Free Access
Issue
A&A
Volume 565, May 2014
Article Number A119
Number of page(s) 4
Section Stellar structure and evolution
DOI https://doi.org/10.1051/0004-6361/201323183
Published online 21 May 2014

© ESO, 2014

1. Introduction

The density stratification of upper atmospheric layers of Mira variables is determined by outwards travelling shock fronts. These shock fronts are seen in typical emission lines of hydrogen and other atoms (Fox et al. 1984; Richter & Wood 2004) and lead to a geometrically very extended stellar atmosphere resulting in strong dependence of the Mira diameter observed in different absorption features (e.g. Ireland et al. 2004; Woodruff et al. 2008, 2009; Zhao-Geisler et al. 2012).

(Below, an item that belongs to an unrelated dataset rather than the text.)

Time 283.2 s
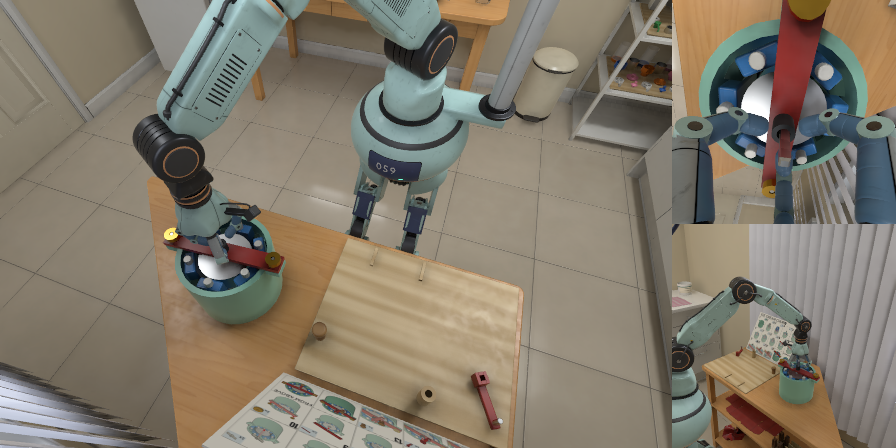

Models based on sophisticated treatment of radiative transfer have become available in recent years (Höfner et al. 2003; Ireland et al. 2008 (CODEX1), 2011 (CODEX2)). The CODEX model series, which are based upon a self-excited pulsation model for each series, show that differences in position and strength of outwards travelling – or sometimes receding – shock fronts in different cycles may lead to noticeable cycle-to-cycle differences of density and temperature in upper layers and to differences of spectral features formed in these layers. Comparison of these models with observations of Miras were published by Woodruff et al. (2009), Wittkowski et al. (2011), Hillen et al. (2012).

CODEX models have so far been computed for 4 different sets of parameters given by 4 non-pulsating “parent stars” (series R52, C50, C81, o54; see Table 1). Solar element abundances (Z = 0.02; Grevesse et al. 1996) were adopted for all series. Details of constructing pulsation models and of computing atmospheric temperatures and spectra, based upon an opacity-sampling treatment of absorption coefficients, are given in Ireland et al. (2008, 2011). In this paper, we construct two CODEX model series with (i) “mildly” sub-solar metallicity and; (ii) “mild” S-type C/O abundance ratio. In order to look for abundance-dependent differences, we compare stratifications and colours of these models with those of models of the o54 series which has, except for abundances, almost identical parameters.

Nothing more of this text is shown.